POST-INDUSTRIAL ARCHAEOLOGY
Dominika Kopiarova
Trieste’s postindustrial legacy is linked to its port on the Adriatic coast. The industrial archipelagos are readable in the city fabric and – in section – are delineated by the security measures, tall fences and modifications to the soil and air. A dual territorial shift emerged in Trieste – geographical and topological. The former refers to the industry creeping along the port, leaking into the hinterland and the Mediterranean sea while leaving industrial artefacts in the polluted obsolete landscapes. The latter is a shift from the heavy industry of blast furnaces and refineries to the temporality of cranes, warehouses, and oil tanks.

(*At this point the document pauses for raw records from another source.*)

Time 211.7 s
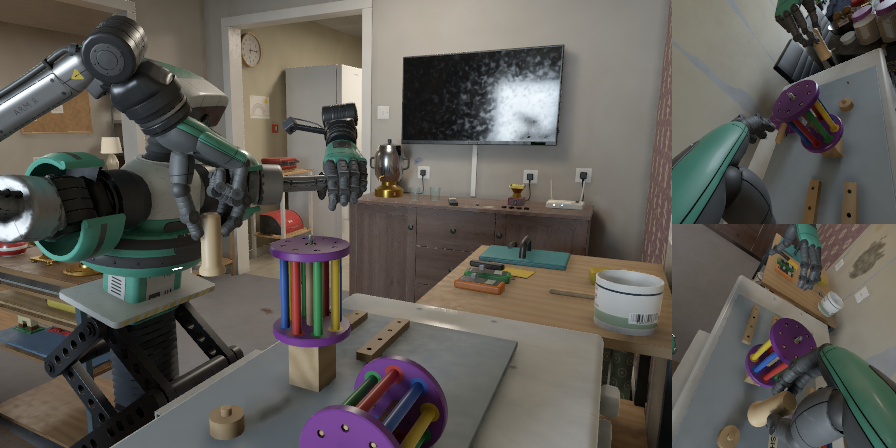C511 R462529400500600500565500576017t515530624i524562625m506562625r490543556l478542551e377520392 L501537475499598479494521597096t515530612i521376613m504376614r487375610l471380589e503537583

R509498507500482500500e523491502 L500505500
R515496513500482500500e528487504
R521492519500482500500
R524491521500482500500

The choice of the site was informed by documenting the postindustrial territory and the larger geological context that aided material exploitation. Limestone is the common denominator along the karstified Adriatic coast. It is a critically unstable landscape due to the chemical dissolution of limestone by percolating acidic groundwater, which results in the formation of solution features – cave systems, sinkholes and negative relief landforms.
A map of its heterogeneous geology illustrates this characteristically unstable Karstic terrain and documents the quarries and mines. The now-closed surface quarries for cement production in Trieste portray the forces of social and natural entropy actively dissolving the landscape. In the obsolete territory of a quarry, the project is conceptualised as a continuation of these entropic processes.